The option and royalty agreement has been established between Monumental's wholly-owned subsidiary Monumental Energy Corp NZ Limited, and Taranaki Ventures Limited ("TVL"), a wholly owned subsidiary of New Zealand Energy Corp. ("NZEC")(TSXV: NZ) dated October 25, 2024, pursuant to which, among other things, the Company will participate in the repair and workover operation in order to restart production of two wells, Copper Moki 1 & 2 ("CM 1 & 2"), which are located on a permitted block PMP 55491, for which TVL holds a 100% interest.

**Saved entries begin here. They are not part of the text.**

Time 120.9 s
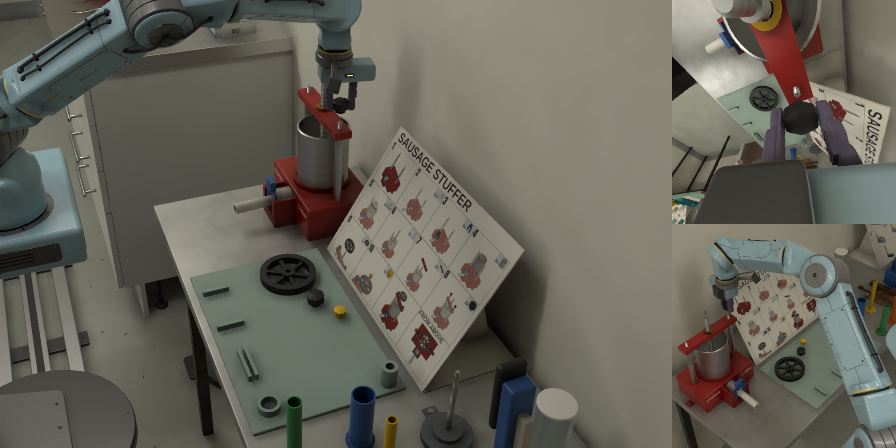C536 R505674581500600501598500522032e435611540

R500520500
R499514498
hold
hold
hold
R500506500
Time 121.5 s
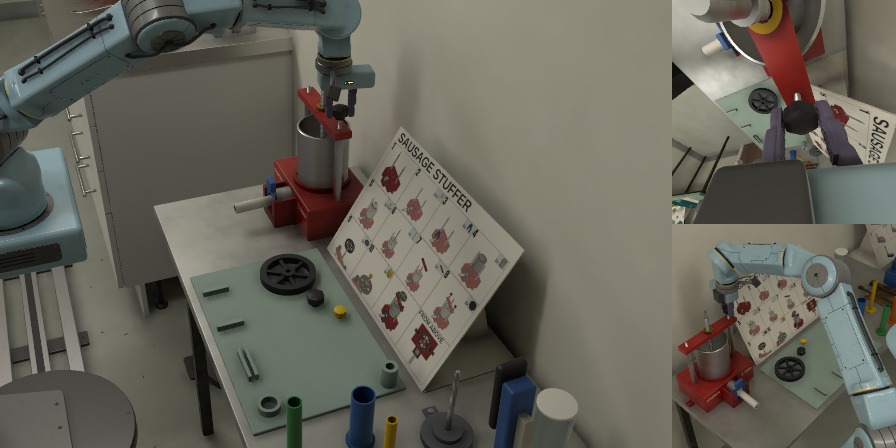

In connection with the Agreement, the parties have agreed to the terms of a royalty agreement that is annexed to the Agreement, that will be deemed effective on and from the date on which the Company elects to exercise the call option. In accordance with a detailed budget and work plan, the Company will make monthly cash payments to complete the repair and workover of CM 1 & 2, which is estimated to take approximately three weeks upon commencement and remains subject to the applicable consent of the Minister in New Zealand in accordance with the New Zealand Crown Minerals Act 1991.

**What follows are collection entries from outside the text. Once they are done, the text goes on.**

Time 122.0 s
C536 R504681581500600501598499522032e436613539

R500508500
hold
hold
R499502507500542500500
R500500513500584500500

The total cost to complete the workover of CM 1 & 2 is estimated at approximately NZ$800,000. In consideration, TVL granted to Monumental the call option to acquire a royalty interest payable upon commencement of production in accordance with the royalty agreement. The call option is exercisable by the Company in its sole discretion upon successful completion of the workover of CM 1 & 2 and commencement of production. Once effective, the royalty is payable by TVL within 30 days after the end of each quarter, calculated on an open book basis, by multiplying the sales receipts received by TVL from the sale or other disposal of petroleum produced from one or both of CM 1 & 2 pursuant to the sales arrangements in place at such time less permissible deductions as specified in the royalty agreement ("Net Receipts") by 75% and be payable until a sum equivalent to the workover costs has accrued to the Company, and thereafter the royalty will be calculated by multiplying the Net Receipts by 25%.